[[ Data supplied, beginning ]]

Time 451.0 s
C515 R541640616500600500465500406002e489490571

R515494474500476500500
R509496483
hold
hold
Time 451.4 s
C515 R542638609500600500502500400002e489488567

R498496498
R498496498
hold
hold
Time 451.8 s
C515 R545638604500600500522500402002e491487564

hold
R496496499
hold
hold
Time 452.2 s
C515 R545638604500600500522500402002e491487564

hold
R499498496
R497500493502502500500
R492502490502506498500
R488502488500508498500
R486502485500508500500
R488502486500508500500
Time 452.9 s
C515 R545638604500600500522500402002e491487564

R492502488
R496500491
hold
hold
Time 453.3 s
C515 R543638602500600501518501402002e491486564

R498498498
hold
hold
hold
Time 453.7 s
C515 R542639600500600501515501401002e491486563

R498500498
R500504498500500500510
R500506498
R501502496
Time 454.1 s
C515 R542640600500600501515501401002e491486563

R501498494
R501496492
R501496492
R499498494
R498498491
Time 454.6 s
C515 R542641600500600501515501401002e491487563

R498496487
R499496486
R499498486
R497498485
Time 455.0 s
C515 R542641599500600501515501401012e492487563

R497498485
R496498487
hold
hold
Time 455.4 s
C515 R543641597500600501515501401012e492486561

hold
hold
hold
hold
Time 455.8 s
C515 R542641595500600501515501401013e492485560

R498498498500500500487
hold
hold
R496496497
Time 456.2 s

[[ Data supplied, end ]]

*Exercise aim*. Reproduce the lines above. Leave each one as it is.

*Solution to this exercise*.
Time 451.0 s
C515 R541640616500600500465500406002e489490571

R515494474500476500500
R509496483
hold
hold
Time 451.4 s
C515 R542638609500600500502500400002e489488567

R498496498
R498496498
hold
hold
Time 451.8 s
C515 R545638604500600500522500402002e491487564

hold
R496496499
hold
hold
Time 452.2 s
C515 R545638604500600500522500402002e491487564

hold
R499498496
R497500493502502500500
R492502490502506498500
R488502488500508498500
R486502485500508500500
R488502486500508500500
Time 452.9 s
C515 R545638604500600500522500402002e491487564

R492502488
R496500491
hold
hold
Time 453.3 s
C515 R543638602500600501518501402002e491486564

R498498498
hold
hold
hold
Time 453.7 s
C515 R542639600500600501515501401002e491486563

R498500498
R500504498500500500510
R500506498
R501502496
Time 454.1 s
C515 R542640600500600501515501401002e491486563

R501498494
R501496492
R501496492
R499498494
R498498491
Time 454.6 s
C515 R542641600500600501515501401002e491487563

R498496487
R499496486
R499498486
R497498485
Time 455.0 s
C515 R542641599500600501515501401012e492487563

R497498485
R496498487
hold
hold
Time 455.4 s
C515 R543641597500600501515501401012e492486561

hold
hold
hold
hold
Time 455.8 s
C515 R542641595500600501515501401013e492485560

R498498498500500500487
hold
hold
R496496497
Time 456.2 s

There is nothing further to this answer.